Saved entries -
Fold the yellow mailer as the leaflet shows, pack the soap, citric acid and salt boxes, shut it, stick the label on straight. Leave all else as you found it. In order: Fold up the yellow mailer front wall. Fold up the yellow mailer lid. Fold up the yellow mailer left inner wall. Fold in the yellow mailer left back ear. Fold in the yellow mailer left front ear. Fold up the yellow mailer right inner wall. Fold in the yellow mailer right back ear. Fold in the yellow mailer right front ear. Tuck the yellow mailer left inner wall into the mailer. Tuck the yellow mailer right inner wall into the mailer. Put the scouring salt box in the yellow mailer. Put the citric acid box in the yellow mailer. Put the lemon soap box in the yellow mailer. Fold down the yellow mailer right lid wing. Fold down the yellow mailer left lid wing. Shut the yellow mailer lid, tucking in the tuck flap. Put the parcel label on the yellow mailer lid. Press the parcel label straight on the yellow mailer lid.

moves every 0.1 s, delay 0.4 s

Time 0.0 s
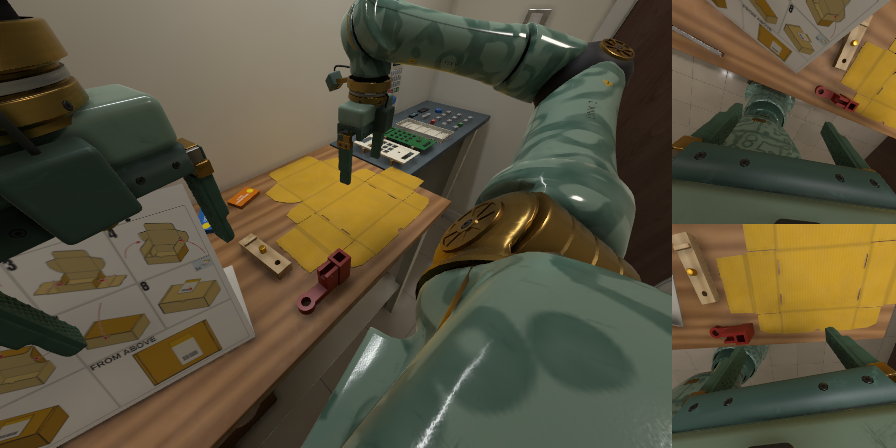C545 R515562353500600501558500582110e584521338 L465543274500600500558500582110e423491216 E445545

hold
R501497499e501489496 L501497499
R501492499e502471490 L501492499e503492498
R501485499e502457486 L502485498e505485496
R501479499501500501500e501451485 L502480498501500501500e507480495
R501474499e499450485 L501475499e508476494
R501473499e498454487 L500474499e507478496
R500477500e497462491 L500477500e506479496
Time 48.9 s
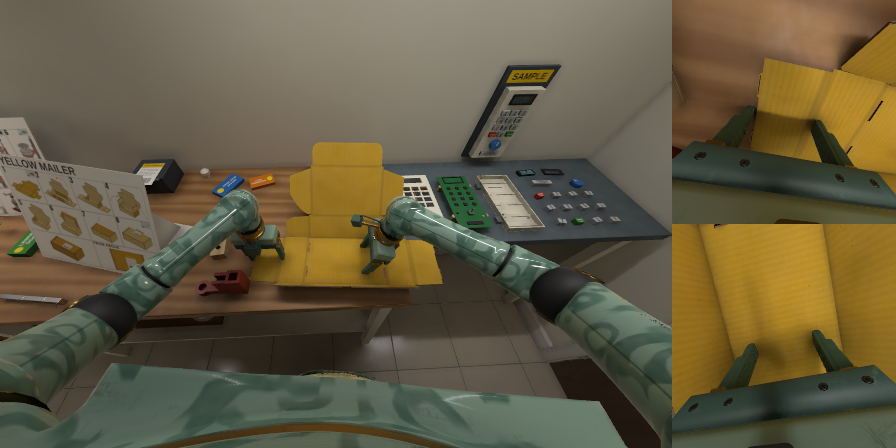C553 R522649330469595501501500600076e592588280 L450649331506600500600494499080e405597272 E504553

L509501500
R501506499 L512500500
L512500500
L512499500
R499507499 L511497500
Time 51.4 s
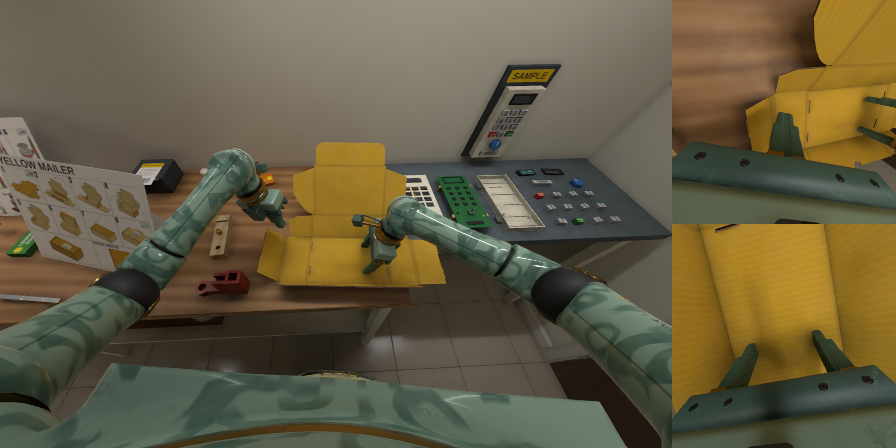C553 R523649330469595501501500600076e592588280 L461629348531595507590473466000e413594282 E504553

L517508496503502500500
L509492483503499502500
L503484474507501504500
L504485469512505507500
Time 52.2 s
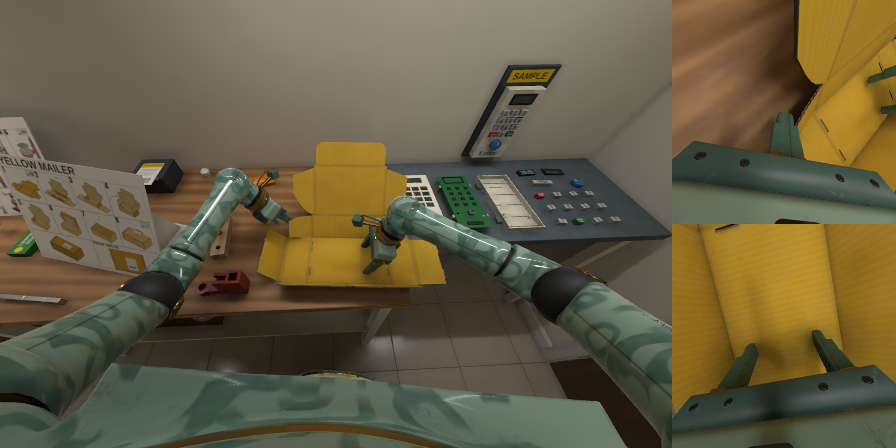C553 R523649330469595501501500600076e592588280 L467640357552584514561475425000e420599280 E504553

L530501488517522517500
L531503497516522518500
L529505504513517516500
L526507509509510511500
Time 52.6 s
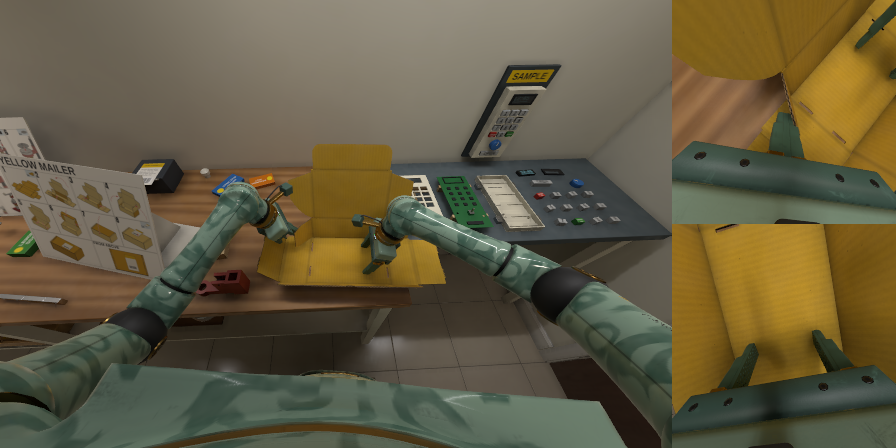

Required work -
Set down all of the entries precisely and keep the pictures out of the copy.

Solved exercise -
Fold the yellow mailer as the leaflet shows, pack the soap, citric acid and salt boxes, shut it, stick the label on straight. Leave all else as you found it. In order: Fold up the yellow mailer front wall. Fold up the yellow mailer lid. Fold up the yellow mailer left inner wall. Fold in the yellow mailer left back ear. Fold in the yellow mailer left front ear. Fold up the yellow mailer right inner wall. Fold in the yellow mailer right back ear. Fold in the yellow mailer right front ear. Tuck the yellow mailer left inner wall into the mailer. Tuck the yellow mailer right inner wall into the mailer. Put the scouring salt box in the yellow mailer. Put the citric acid box in the yellow mailer. Put the lemon soap box in the yellow mailer. Fold down the yellow mailer right lid wing. Fold down the yellow mailer left lid wing. Shut the yellow mailer lid, tucking in the tuck flap. Put the parcel label on the yellow mailer lid. Press the parcel label straight on the yellow mailer lid.

moves every 0.1 s, delay 0.4 s

Time 0.0 s
C545 R515562353500600501558500582110e584521338 L465543274500600500558500582110e423491216 E445545

hold
R501497499e501489496 L501497499
R501492499e502471490 L501492499e503492498
R501485499e502457486 L502485498e505485496
R501479499501500501500e501451485 L502480498501500501500e507480495
R501474499e499450485 L501475499e508476494
R501473499e498454487 L500474499e507478496
R500477500e497462491 L500477500e506479496
Time 48.9 s
C553 R522649330469595501501500600076e592588280 L450649331506600500600494499080e405597272 E504553

L509501500
R501506499 L512500500
L512500500
L512499500
R499507499 L511497500
Time 51.4 s
C553 R523649330469595501501500600076e592588280 L461629348531595507590473466000e413594282 E504553

L517508496503502500500
L509492483503499502500
L503484474507501504500
L504485469512505507500
Time 52.2 s
C553 R523649330469595501501500600076e592588280 L467640357552584514561475425000e420599280 E504553

L530501488517522517500
L531503497516522518500
L529505504513517516500
L526507509509510511500
Time 52.6 s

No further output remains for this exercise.